This page was generated from doc/source/methods/Anchors.ipynb.




The anchor algorithm is based on the Anchors: High-Precision Model-Agnostic Explanations paper by Ribeiro et al. and builds on the open source code from the paper’s first author.

The algorithm provides model-agnostic (black box) and human interpretable explanations suitable for classification models applied to images, text and tabular data. The idea behind anchors is to explain the behaviour of complex models with high-precision rules called anchors. These anchors are locally sufficient conditions to ensure a certain prediction with a high degree of confidence.

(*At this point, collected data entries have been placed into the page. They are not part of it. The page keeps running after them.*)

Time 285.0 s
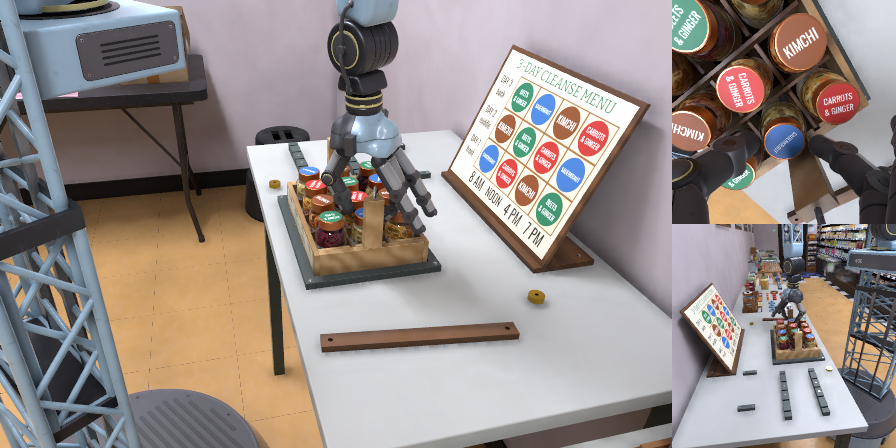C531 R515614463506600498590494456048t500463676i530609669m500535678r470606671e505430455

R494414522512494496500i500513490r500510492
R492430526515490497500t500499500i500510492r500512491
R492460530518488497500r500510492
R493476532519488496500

Anchors address a key shortcoming of local explanation methods like LIME which proxy the local behaviour of the model in a linear way. It is however unclear to what extent the explanation holds up in the region around the instance to be explained, since both the model and data can exhibit non-linear behaviour in the neighborhood of the instance. This approach can easily lead to overconfidence in the explanation and misleading conclusions on unseen but similar instances. The anchor algorithm tackles this issue by incorporating coverage, the region where the explanation applies, into the optimization problem. A simple example from sentiment classification illustrates this (Figure 1). Dependent on the sentence, the occurrence of the word not is interpreted as positive or negative for the sentiment by LIME. It is clear that the explanation using not is very local. Anchors however aim to maximize the coverage, and require not to occur together with good or bad to ensure respectively negative or positive sentiment.

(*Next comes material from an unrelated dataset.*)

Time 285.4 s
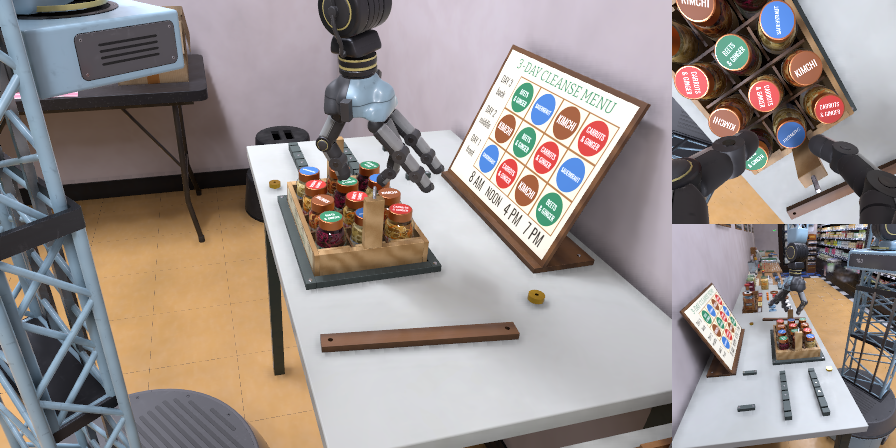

Ribeiro et al., Anchors: High-Precision Model-Agnostic Explanations, 2018

As highlighted by the above example, an anchor explanation consists of if-then rules, called the anchors, which sufficiently guarantee the explanation locally and try to maximize the area for which the explanation holds. This means that as long as the anchor holds, the prediction should remain the same regardless of the values of the features not present in the anchor. Going back to the sentiment example: as long as not good is present, the sentiment is negative, regardless of the other words in the movie review.

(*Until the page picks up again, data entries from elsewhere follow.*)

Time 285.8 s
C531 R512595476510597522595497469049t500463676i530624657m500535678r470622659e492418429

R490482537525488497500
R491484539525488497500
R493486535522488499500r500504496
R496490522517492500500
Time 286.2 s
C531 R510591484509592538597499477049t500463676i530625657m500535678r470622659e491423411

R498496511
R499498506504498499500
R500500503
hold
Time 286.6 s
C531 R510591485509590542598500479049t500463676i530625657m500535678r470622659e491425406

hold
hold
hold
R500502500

For text classification, an interpretable anchor consists of the words that need to be present to ensure a prediction, regardless of the other words in the input. The words that are not present in a candidate anchor can be sampled in 2 ways:

  • Replace word token by UNK token.

  • Replace word token by sampled token from a corpus with the same POS tag and probability proportional to the similarity in the embedding space. By sampling similar words, we keep more context than simply using the UNK token.

Tabular Data

Anchors are also suitable for tabular data with both categorical and continuous features. The continuous features are discretized into quantiles (e.g. deciles), so they become more interpretable. The features in a candidate anchor are kept constant (same category or bin for discretized features) while we sample the other features from a training set. As a result, anchors for tabular data need access to training data. Let’s illustrate this with an example. Say we want to predict whether a person makes less or more than £50,000 per year based on the person’s characteristics including age (continuous variable) and marital status (categorical variable). The following would then be a potential anchor: Hugo makes more than £50,000 because he is married and his age is between 35 and 45 years.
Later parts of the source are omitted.